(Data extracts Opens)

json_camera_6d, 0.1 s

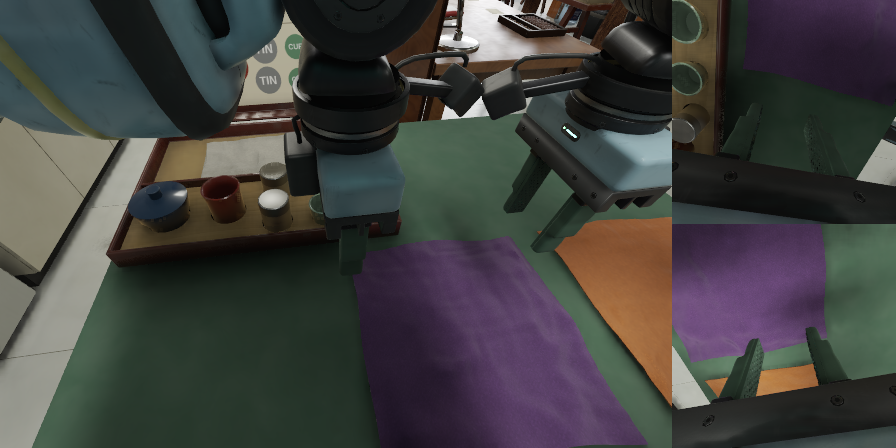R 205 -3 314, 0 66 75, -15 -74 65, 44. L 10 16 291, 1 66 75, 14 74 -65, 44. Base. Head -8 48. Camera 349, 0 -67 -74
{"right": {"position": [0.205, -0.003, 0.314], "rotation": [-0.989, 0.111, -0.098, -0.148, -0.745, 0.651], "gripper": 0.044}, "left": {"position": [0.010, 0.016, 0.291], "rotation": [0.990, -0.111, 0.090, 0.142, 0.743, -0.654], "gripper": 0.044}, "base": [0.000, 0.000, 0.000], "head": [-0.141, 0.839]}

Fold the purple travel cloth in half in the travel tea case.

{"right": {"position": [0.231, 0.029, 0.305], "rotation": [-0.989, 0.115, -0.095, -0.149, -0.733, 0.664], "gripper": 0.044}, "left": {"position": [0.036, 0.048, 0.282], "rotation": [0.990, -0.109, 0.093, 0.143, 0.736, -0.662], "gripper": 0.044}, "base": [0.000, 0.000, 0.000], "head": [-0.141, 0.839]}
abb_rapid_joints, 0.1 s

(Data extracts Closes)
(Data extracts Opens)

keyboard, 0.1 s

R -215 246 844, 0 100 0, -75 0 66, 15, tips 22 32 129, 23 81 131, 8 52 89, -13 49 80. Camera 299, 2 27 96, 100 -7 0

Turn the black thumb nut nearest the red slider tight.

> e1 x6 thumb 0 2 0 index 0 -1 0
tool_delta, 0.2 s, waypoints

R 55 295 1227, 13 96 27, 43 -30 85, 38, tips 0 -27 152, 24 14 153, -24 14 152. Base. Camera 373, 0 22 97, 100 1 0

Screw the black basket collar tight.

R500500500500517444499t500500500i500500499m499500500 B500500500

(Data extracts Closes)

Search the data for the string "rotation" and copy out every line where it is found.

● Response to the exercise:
{"right": {"position": [0.205, -0.003, 0.314], "rotation": [-0.989, 0.111, -0.098, -0.148, -0.745, 0.651], "gripper": 0.044}, "left": {"position": [0.010, 0.016, 0.291], "rotation": [0.990, -0.111, 0.090, 0.142, 0.743, -0.654], "gripper": 0.044}, "base": [0.000, 0.000, 0.000], "head": [-0.141, 0.839]}
{"right": {"position": [0.231, 0.029, 0.305], "rotation": [-0.989, 0.115, -0.095, -0.149, -0.733, 0.664], "gripper": 0.044}, "left": {"position": [0.036, 0.048, 0.282], "rotation": [0.990, -0.109, 0.093, 0.143, 0.736, -0.662], "gripper": 0.044}, "base": [0.000, 0.000, 0.000], "head": [-0.141, 0.839]}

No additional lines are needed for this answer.